Saturday, January 21, 2012

Aquarium of the Americas

It was a little hot and muggy on Saturday, so we decided to cool off by going underwater - at the Aquarium of the Americas in New Orleans.

There's only one rule at the aquarium, and we broke it as soon as we got there: don't get eaten by sharks!

OK, you got me. Betty and the kids weren't really eaten by sharks, which is good because we probably would not have gotten a refund on our tickets. We had a great time. Annie was so happy to see her cousin David that they mostly ignored all the displays and just ran around playing tag. For my part, I like to read every line of text on every display (much to Betty's chagrin), so I learned a lot.

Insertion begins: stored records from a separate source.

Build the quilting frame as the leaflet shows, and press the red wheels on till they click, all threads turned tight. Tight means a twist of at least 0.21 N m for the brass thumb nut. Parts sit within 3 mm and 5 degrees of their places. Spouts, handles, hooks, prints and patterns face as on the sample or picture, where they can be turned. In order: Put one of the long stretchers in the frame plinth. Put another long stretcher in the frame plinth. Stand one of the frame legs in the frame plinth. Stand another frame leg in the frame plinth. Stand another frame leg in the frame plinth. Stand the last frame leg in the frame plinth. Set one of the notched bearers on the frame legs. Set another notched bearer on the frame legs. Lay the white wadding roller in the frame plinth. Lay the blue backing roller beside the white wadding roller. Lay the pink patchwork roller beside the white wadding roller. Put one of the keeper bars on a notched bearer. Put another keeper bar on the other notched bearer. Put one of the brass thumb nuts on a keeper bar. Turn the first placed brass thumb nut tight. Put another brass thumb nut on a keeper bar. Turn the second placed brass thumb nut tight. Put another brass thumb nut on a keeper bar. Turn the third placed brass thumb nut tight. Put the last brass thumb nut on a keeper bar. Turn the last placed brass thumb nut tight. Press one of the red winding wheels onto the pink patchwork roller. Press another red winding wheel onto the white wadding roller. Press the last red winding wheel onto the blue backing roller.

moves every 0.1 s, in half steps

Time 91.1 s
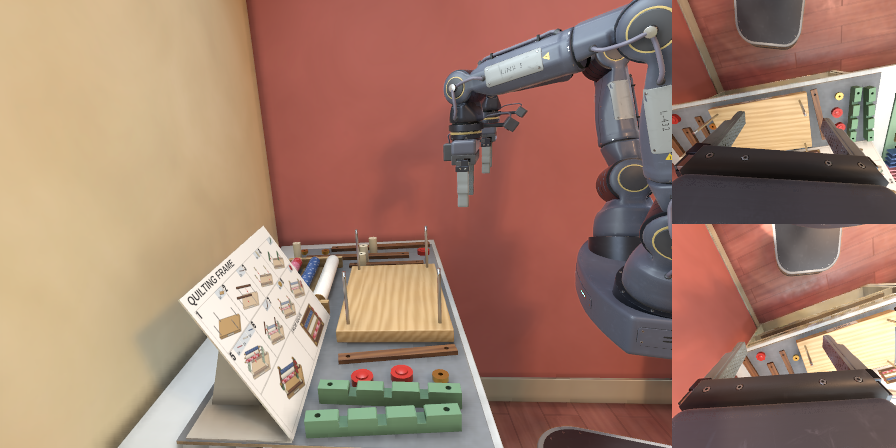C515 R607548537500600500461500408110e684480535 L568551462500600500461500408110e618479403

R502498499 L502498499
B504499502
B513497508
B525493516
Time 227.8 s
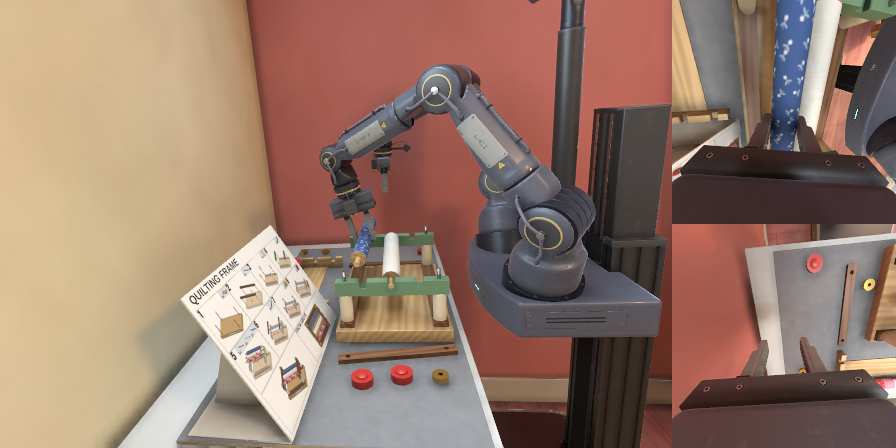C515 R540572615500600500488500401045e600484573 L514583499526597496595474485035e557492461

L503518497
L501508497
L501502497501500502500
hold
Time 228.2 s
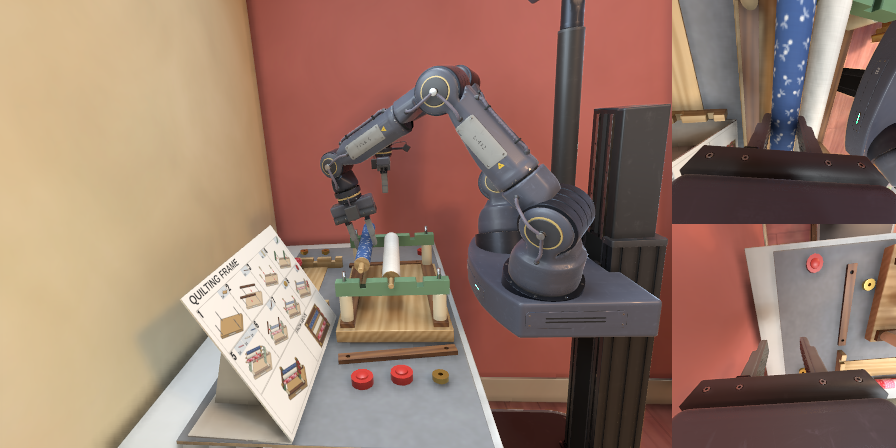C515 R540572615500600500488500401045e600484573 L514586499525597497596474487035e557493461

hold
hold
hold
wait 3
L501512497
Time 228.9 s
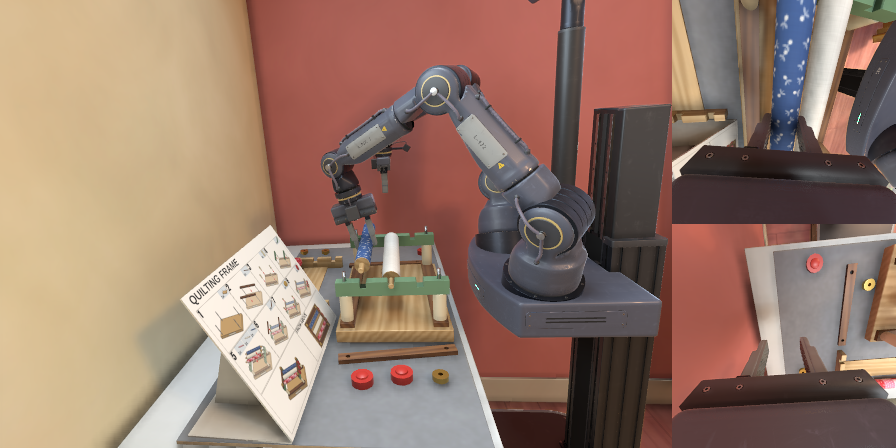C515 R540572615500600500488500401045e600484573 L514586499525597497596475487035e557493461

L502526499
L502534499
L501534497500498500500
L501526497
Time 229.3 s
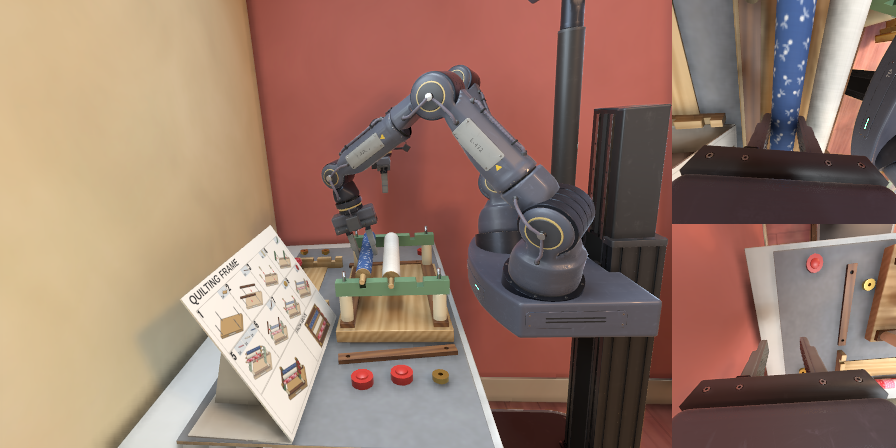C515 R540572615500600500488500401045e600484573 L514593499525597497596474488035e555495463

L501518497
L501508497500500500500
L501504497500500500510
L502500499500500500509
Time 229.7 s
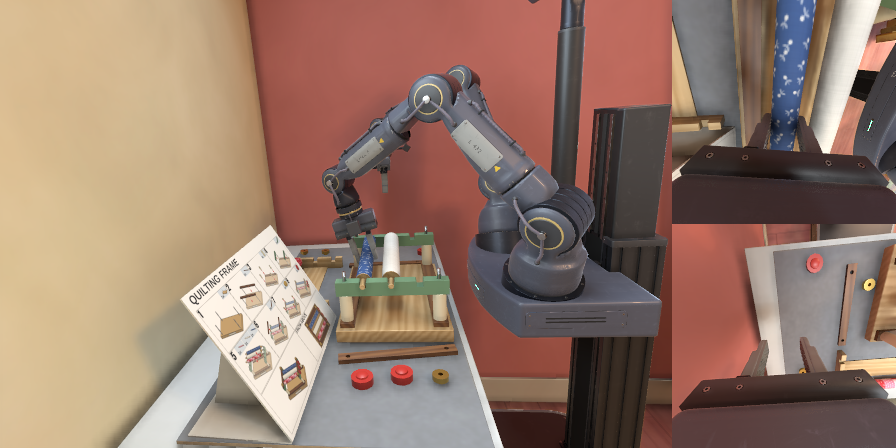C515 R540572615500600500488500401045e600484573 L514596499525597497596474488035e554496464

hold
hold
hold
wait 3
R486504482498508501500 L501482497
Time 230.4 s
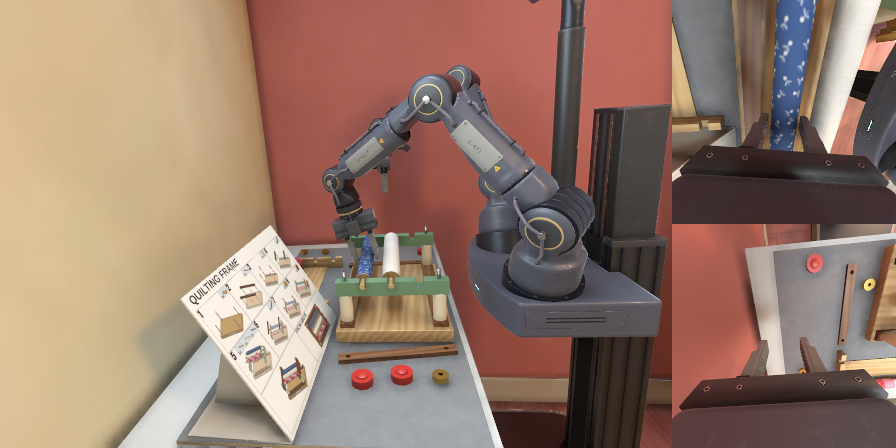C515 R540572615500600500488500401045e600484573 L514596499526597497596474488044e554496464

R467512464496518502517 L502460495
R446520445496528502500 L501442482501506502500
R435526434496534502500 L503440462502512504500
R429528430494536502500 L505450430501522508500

For example, did you know that some creatures alive today were also alive at the same time as and/or before the dinosaurs? It's true! Sharks are older than dinosaurs. In fact, "modern sharks" evolved during the Jurassic period. Just don't call any sharks "old-timers" because they really hate that, and will probably try to eat you.

Frogs also lived at the same time as the dinosaurs. Some frogs even ate baby dinosaurs. They also tasted great in dino-frog leg soup.

The Aquarium of the Americas has more than just fish, sharks, frogs, stingrays and obese humans wearing inappropriate clothing which shows off their muffin tops. They also have birds. And not just birds in cages that you can look at... but a new place where birds fly all around you, and you can buy little sticks of food for them so that they'll land right next to you and eat and/or poop on you. My son, Peter, really enjoyed seeing the birds!

And yes, I got pooped on. But don't worry, I played it cool. I just found a place with a lot of people and pushed my way through, making sure to rub my poop-stained shirt all over someone else's back.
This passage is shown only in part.